Semula Supardjo meminta agar eksekusi dilakukan dengan mata terbuka. Tapi setelah dibicarakan dengan keluarga, niat itu urung dilaksanakan. Saat itu Sugiarto sempat mengajukan permintaan terakhir, yaitu agar ayahnya mati secara gagah. Pagi-pagi sekali setelah pelaksanaan eksekusi, Mr. Suwadji, pengacara Supardjo datang untuk memberitahu keluarga. Ia juga khusus menemui Sugiarto. “Ayahmu matinya gagah,” katanya. Sugiarto bangga, meski hingga kini ia mengaku tidak pernah tahu di mana kubur ayahnya. “Tapi di mana pun jasad beliau, doa kita akan sampai juga,” kata pria berperawakan besar ini.

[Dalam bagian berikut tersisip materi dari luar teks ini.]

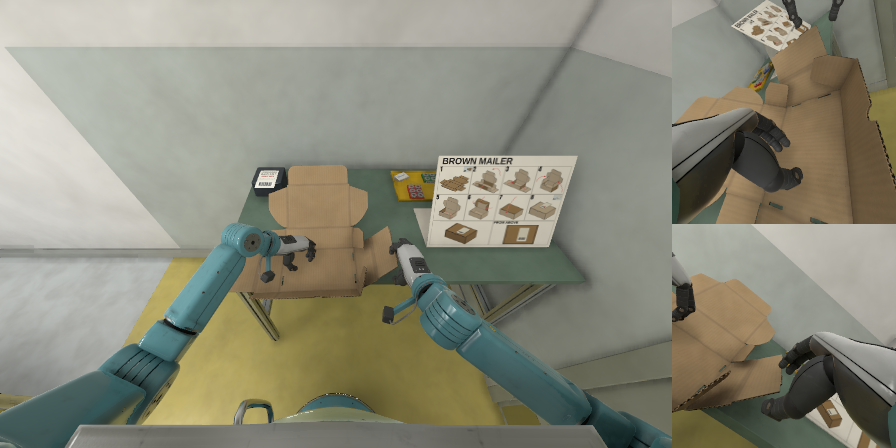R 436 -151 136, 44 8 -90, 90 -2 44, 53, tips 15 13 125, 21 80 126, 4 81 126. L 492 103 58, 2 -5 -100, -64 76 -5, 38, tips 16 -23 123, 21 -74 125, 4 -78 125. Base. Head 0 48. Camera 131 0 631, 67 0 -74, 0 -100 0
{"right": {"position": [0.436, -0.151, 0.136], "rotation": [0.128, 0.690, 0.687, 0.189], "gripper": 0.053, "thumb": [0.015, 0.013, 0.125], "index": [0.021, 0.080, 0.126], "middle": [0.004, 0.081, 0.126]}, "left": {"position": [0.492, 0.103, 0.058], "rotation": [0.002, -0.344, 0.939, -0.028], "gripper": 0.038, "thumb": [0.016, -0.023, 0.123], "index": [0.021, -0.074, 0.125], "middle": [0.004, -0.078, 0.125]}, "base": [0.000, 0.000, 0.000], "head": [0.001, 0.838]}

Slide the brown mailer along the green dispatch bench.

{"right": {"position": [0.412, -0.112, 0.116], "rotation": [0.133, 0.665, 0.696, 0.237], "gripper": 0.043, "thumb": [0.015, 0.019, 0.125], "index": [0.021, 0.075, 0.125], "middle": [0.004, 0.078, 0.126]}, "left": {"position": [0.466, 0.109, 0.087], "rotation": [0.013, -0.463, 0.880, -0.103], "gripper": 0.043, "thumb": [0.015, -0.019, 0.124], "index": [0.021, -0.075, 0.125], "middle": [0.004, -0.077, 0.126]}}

Karena masih kecil, tak banyak yang bisa diingat Ilham tentang sosok DN Aidit. Seingatnya, ayahnya adalah orang yang sibuk bekerja dan tenggelam dalam tumpukan buku di meja kerja. “Kalau ayah pulang kerja, yang dicari adalah anak-anaknya untuk diangkat tinggi-tinggi,” kata Ilham. Seperti Sugiarto, ia juga mengaku tidak mengetahui tempat pusara ayahnya. “Sebagai orang Timur, ada juga keinginan untuk mengurus kubur orangtua,” katanya pelan.